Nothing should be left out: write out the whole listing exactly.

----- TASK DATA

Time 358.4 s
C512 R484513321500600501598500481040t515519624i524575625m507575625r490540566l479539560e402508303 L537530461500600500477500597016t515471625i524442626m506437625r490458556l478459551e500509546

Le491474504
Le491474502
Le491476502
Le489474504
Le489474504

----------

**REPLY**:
Time 358.4 s
C512 R484513321500600501598500481040t515519624i524575625m507575625r490540566l479539560e402508303 L537530461500600500477500597016t515471625i524442626m506437625r490458556l478459551e500509546

Le491474504
Le491474502
Le491476502
Le489474504
Le489474504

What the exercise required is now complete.